Chisel&Clay: Handmade Pottery for Everyday Use

 
Clay Mugs - Bone Drying
 

Our Story

At the end of 2020 my family - my six kids and husband - decided to surprise me with a pottery wheel.

I am not a crafty person, as you might expect someone who takes up pottery to be. Although I have always been intrigued by the craft, I never could find the time to invest in the hobby.

Phil built me a wheel using some cutoffs (which are actually quite large - as timber framers most of our “cutoffs” are the size of end tables) and some spare parts from machines he had laying around. Ryan, my oldest, made a sign that read “Caution, mom throwing pots!” and David, my second oldest, made me some wooden throwing ribs.

All of this they had researched and looked into—as none of us knew anything at all about pottery. Phil researched what kind of clay to buy and shipped in ten pounds from Amazon. The kids painted and cleaned one of the rooms in our 100-year-old farmhouse basement until it was spotless.

When they showed me what they had done, I honestly could not believe my eyes. I had absolutely no idea what they had been doing as they were making this all for me.

I had never even mentioned that I wanted to learn pottery.

But after messing up that first ten pounds of clay, I was absolutely hooked.

Did you know there is only, like, one store to buy clay from in Iowa? Over in Iowa City—two hours away—which is where we drove three days later- to buy 100 pounds more.

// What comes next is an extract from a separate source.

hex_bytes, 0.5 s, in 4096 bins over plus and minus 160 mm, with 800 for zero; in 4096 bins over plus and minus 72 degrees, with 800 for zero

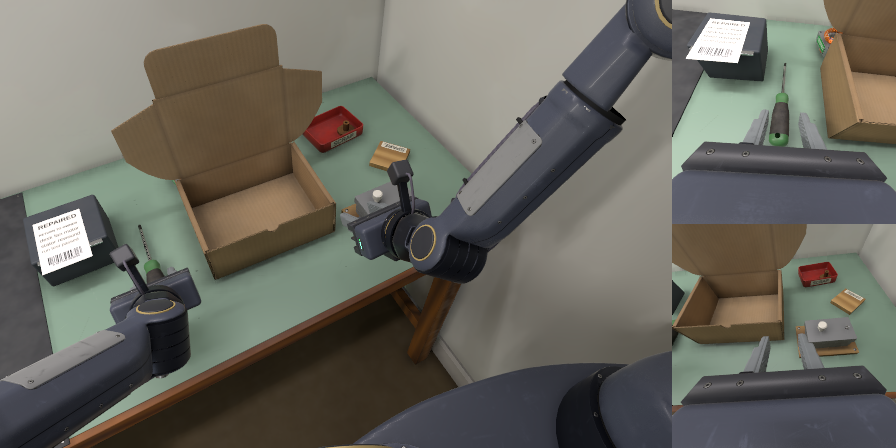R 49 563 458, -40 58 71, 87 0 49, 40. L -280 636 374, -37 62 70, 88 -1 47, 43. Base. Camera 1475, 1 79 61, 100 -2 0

It wasn’t long until I had a half-ton pallet shipped in from Minnesota.

That spotless, painted basement room is now covered in pieces of pottery, in various stages of drying and firing—the floor has clay curls, the walls little splatters of clay. The tables? Glaze. And I walk through too often saying “I have GOT to clean this place up…just as soon as I am done putting handles on these mugs…”

A little about us:

We are a small, family-owned business located in the middle of a cornfield, on a dead-end road (north of the old purple house) in rural Central Iowa—a place where anyone within a 5-mile radius is considered a neighbor and you wave to people you pass on the road. (This past year, a real coffee shop opened up 15 minutes to the south of us. A highlight, to be sure.)

We have a lazy beagle, some chickens, and a timber frame business that keeps our floors well stocked with sawdust throughout the year.

Lately, I’ve also been adding my own mess by way of pottery- and I locate my own coffee mug, clothes, pens, etc. by noting which ones are splattered with clay.